Download or read book The Invention of Heterosexual Culture written by Louis-Georges Tin and published by MIT Press. This book was released on 2012-08-17 with total page 210 pages. Available in PDF, EPUB and Kindle. Book excerpt: The rise of heterosexual culture and the resistance it met from feudal lords, church fathers, and the medical profession. Heterosexuality is celebrated—in film and television, in pop songs and opera, in literature and on greeting cards—and at the same time taken for granted. It is the cultural and sexual norm by default. And yet, as Louis-Georges Tin shows in The Invention of Heterosexual Culture, in premodern Europe heterosexuality was perceived as an alternative culture. The practice of heterosexuality may have been standard, but the symbolic primacy of the heterosexual couple was not. Tin maps the emergence of heterosexual culture in Western Europe and the significant resistance to it from feudal lords, church fathers, and the medical profession. Tin writes that before the phenomenon of "courtly love" in the early twelfth century, the man-woman pairing had not been deemed a subject worthy of more than passing interest.

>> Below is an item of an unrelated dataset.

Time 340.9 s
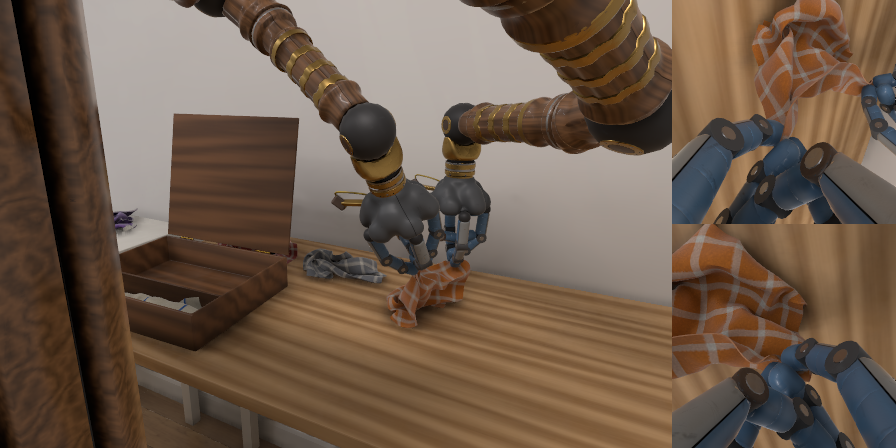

As heterosexuality became a recurrent theme in art and literature, the nobility came to view it as a disruption of the feudal chivalric ethos of virility and male bonding. If feudal lords objected to the "hetero" in heterosexuality and what they saw as the associated dangers of weakness and effeminacy, the church took issue with the “sexuality,” which threatened the Christian ethos of renunciation and divine love. Finally, the medical profession cast heterosexuality as pathology, warning of an epidemic of “lovesickness.” Noting that the discourse of heterosexuality does not belong to heterosexuals alone, Tin offers a groundbreaking history that reasserts the cultural identity of heterosexuality.